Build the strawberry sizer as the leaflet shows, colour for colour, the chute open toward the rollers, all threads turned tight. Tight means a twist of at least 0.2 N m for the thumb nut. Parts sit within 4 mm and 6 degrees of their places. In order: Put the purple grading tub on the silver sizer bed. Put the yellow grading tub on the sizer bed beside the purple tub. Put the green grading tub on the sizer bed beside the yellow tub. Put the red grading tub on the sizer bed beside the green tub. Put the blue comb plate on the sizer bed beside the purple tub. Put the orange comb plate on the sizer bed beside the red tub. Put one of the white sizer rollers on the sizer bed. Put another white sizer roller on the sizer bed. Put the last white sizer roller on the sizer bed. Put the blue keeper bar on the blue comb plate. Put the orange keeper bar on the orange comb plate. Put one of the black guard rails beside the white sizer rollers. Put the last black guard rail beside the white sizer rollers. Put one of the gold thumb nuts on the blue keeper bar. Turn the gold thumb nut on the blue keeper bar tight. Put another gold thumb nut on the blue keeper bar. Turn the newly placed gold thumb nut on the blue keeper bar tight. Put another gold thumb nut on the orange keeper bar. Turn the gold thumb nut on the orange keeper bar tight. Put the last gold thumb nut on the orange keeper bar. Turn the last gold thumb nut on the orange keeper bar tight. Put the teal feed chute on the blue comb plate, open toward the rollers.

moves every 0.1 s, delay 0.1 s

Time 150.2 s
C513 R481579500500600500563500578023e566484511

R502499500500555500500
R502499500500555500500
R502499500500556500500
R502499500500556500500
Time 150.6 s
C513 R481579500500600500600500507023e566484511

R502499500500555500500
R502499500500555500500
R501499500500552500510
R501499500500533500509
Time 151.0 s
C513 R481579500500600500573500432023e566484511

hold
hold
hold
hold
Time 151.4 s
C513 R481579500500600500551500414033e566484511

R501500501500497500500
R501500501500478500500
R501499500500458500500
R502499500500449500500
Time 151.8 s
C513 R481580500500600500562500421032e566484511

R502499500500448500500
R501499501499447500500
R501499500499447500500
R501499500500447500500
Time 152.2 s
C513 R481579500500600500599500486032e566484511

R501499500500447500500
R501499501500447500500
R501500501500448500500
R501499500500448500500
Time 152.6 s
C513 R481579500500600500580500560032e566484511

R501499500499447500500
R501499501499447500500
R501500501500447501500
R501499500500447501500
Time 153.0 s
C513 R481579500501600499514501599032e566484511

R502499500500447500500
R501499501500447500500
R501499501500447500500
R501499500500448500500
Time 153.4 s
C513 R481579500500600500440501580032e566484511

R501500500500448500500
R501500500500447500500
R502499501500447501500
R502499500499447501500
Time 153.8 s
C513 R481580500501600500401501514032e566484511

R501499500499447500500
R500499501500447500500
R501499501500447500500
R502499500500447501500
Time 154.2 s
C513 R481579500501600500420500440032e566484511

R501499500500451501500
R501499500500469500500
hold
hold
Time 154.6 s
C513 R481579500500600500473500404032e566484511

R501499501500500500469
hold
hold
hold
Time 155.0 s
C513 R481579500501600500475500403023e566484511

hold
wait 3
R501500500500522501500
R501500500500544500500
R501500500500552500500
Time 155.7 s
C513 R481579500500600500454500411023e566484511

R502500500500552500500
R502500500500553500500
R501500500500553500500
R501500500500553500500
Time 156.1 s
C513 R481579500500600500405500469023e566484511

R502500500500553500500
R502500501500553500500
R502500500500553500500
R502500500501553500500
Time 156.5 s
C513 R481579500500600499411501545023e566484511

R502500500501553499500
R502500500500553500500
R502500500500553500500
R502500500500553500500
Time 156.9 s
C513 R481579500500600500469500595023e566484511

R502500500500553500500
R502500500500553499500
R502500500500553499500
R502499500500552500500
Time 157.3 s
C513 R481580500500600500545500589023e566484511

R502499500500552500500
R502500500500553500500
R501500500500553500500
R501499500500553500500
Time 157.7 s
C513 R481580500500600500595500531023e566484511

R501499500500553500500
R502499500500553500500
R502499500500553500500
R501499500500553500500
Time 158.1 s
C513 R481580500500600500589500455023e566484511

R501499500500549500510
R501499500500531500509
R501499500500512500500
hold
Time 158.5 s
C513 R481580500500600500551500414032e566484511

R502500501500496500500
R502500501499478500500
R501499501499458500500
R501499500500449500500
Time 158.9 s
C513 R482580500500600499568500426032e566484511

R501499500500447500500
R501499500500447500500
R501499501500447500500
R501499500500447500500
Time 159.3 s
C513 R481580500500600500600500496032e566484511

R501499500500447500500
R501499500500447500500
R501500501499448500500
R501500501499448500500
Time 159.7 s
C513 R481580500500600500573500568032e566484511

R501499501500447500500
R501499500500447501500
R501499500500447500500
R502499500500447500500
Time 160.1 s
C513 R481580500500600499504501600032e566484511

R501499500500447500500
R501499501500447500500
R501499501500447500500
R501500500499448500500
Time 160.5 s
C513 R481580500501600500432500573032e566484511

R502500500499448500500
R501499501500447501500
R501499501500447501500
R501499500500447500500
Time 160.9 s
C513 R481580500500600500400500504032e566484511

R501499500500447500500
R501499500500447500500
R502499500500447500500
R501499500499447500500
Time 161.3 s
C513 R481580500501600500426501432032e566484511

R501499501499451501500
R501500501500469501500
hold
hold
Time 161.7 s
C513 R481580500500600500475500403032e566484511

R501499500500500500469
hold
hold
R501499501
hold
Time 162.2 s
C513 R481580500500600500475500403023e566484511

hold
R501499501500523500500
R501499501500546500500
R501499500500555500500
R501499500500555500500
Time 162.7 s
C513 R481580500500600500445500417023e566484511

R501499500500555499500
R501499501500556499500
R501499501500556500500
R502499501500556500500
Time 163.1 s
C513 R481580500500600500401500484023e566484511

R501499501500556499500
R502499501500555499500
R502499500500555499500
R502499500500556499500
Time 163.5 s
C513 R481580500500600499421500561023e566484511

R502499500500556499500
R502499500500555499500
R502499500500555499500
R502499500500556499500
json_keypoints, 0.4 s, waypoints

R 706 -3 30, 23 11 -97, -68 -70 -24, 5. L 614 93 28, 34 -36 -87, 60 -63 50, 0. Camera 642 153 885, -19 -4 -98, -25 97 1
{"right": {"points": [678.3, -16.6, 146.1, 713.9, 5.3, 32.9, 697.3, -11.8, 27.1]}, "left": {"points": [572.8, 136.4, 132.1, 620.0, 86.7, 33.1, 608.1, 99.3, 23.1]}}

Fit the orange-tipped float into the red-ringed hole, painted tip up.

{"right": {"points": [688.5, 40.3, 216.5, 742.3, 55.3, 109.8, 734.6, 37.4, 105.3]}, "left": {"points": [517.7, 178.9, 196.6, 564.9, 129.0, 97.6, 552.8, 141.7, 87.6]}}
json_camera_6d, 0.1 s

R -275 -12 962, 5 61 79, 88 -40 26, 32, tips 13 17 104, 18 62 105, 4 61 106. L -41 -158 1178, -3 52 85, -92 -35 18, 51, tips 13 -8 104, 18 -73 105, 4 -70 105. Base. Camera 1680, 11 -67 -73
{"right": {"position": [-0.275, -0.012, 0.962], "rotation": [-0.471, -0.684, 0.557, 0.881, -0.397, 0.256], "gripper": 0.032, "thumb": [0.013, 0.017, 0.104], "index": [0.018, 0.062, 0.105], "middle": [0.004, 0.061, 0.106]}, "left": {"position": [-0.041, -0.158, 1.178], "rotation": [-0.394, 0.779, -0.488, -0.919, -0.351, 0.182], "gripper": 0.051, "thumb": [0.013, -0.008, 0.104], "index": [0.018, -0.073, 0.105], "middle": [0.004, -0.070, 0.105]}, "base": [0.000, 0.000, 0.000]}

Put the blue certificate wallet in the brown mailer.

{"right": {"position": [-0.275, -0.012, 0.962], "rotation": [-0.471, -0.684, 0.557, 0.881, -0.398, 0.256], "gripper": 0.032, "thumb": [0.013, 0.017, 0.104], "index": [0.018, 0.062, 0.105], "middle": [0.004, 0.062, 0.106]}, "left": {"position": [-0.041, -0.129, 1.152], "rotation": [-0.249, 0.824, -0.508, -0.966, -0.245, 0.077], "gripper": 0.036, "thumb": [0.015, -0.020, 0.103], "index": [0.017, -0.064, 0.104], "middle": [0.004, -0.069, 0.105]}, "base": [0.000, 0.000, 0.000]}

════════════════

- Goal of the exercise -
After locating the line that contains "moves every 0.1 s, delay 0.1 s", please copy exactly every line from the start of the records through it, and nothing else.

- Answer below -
Build the strawberry sizer as the leaflet shows, colour for colour, the chute open toward the rollers, all threads turned tight. Tight means a twist of at least 0.2 N m for the thumb nut. Parts sit within 4 mm and 6 degrees of their places. In order: Put the purple grading tub on the silver sizer bed. Put the yellow grading tub on the sizer bed beside the purple tub. Put the green grading tub on the sizer bed beside the yellow tub. Put the red grading tub on the sizer bed beside the green tub. Put the blue comb plate on the sizer bed beside the purple tub. Put the orange comb plate on the sizer bed beside the red tub. Put one of the white sizer rollers on the sizer bed. Put another white sizer roller on the sizer bed. Put the last white sizer roller on the sizer bed. Put the blue keeper bar on the blue comb plate. Put the orange keeper bar on the orange comb plate. Put one of the black guard rails beside the white sizer rollers. Put the last black guard rail beside the white sizer rollers. Put one of the gold thumb nuts on the blue keeper bar. Turn the gold thumb nut on the blue keeper bar tight. Put another gold thumb nut on the blue keeper bar. Turn the newly placed gold thumb nut on the blue keeper bar tight. Put another gold thumb nut on the orange keeper bar. Turn the gold thumb nut on the orange keeper bar tight. Put the last gold thumb nut on the orange keeper bar. Turn the last gold thumb nut on the orange keeper bar tight. Put the teal feed chute on the blue comb plate, open toward the rollers.

moves every 0.1 s, delay 0.1 s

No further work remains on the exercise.